Polymorphism and Ligand Binding Modulate Fast Dynamics of Human Telomeric G-Quadruplexes

Round 1

Reviewer 1 Report

The study is interesting and meaningful. Authors’ experimental results showed that the presence of ordered hydration water networks could influence G4 conformation and stability. However, there are still issues to be addressed, for example, is there a need for in-depth understanding the conformation changes of G4 by the co-crystal technique? Therefore, present manuscript is not suitable for publication in Int. J. Mol. Sci at this stage. In addition, there are following questions to be answered:

1.     In order to explain conformation changes in powder/diluted samples, CD spectra of Tel22 G4 in K+/Na+-containing diluted solutions should also be provided.
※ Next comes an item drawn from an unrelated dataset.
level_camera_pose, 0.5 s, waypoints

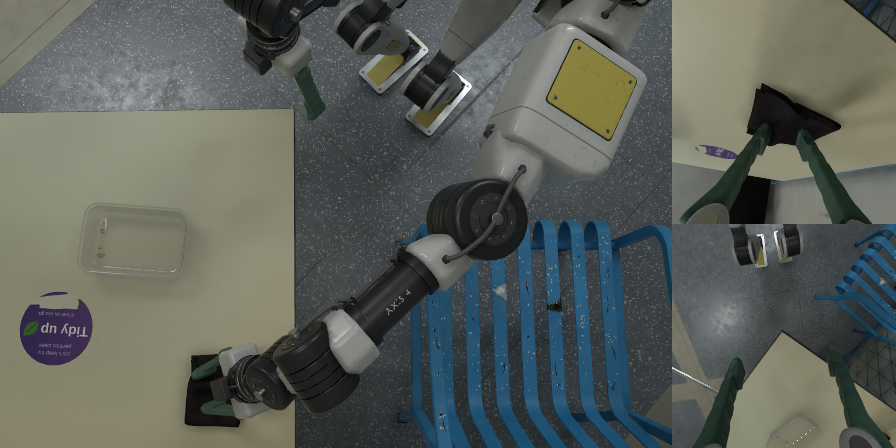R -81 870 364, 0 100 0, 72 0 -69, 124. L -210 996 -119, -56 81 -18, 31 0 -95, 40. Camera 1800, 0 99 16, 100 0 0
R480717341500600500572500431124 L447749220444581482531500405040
2.     Authors should sufficiently explain that there are almost no or only minor conformational changes of G4 upon complexation of G4s with BR19. Also, what is the interaction mode of BR19 with G4s under powder conditions?
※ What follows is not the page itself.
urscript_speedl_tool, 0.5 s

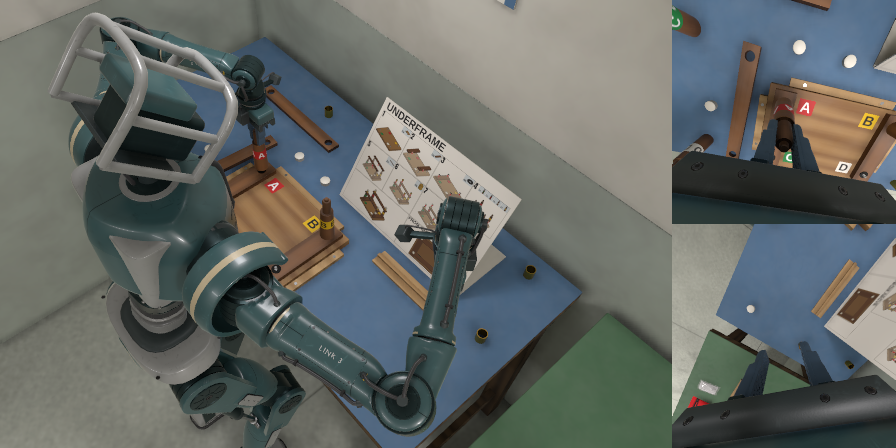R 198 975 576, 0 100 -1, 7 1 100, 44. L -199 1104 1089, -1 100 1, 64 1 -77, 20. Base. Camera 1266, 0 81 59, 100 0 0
3.     P2, line 72-74: “--- The powder was dissolved in a 50 mM K-phosphate buffer at pH 7, 0.3 mM EDTA, 150 mM KCl for the K+ samples and in a 50 mM Na-phosphate buffer at pH 7, 0.3 mM EDTA, 120 mM NaCl for the Na+ ones.” Author should more clearly express the composition of buffer.

4.     It is suggested that authors show the structures of Tel22 G4 in the presence of K+/Na+ or BR19 and that of BRACO19 (BR19).

Author Response

see the attached file

Author Response File: Author Response.pdf

Reviewer 2 Report

Overall, this paper studies the polymorphism and the ligand-induced modulation of dynamics of human telomeric G-quadruplexes (G4s). The research reveals the influence of ions on G4 topology by different biophysical assays, also studies the complexation with BRACO19 ligand. This work is worthy of publication in IJMS. However, the following concerns should be addressed before publication. In addition, the editing of the manuscript should be improved.

 

Major concerns:

 

1. There is always a concern that the samples were tested in powder/dry state which might give different conclusions from the in-solution results. Please explain or highlight the significance of the study of hydrated samples.

 

2.  Aside from BRACO19, other classic G4 stackers have also been developed, such as TMPyP2/4, Phen-DC3, pyridostatin (PDS), etc. Among them, Phen-DC3 has recently been shown to induce the refolding of human telomeric DNA into a chair-type antiparallel G4 structure (Angewandte Chemie, https://doi.org/10.1002/ange.202207384). It clearly reveals that different ligands can differently affect the topology of G4, which should be discussed in your manuscript.

 

3. About the BRACO19 tested in this study, normally the small molecule is dissolved in DMSO for most biophysical/biological assays. How did you remove the solvents? Or did the authors use the salt version and dissolved in water? Please clarify in the method part.

 

 

Minor concerns:

 

1.     Please remove the abbreviation section in the manuscript (page 9). Instead, please make sure to put the full name plus corresponding abbreviation in the main text when it is introduced for the first time. Besides, there is no need to add an abbreviation (BR19) for BRACO19. Most literature related to G4 study directly use BRACO19 (or BRACO-19).

2.     In abstract, line 4, it should be Fourier transform infrared spectroscopy (FTIR).

3.     The symbol of “~” in the description of ranges are wrong, which might be due to the document display (see page 3, line 105~108; page 4, figure 1 legend). Please check the format.

Author Response

see the attached file

Author Response File: Author Response.pdf

Round 2

Reviewer 1 Report

Authors have answered all questions.

Reviewer 2 Report

The revised the manuscript has already addressed the concerns in the previous review comments. The description on the data matches the experimental design. In addition, more details have been added in the result section, which provides more comprehensive discussion. Overall, the revised manuscript is suitable for publication in IJMS.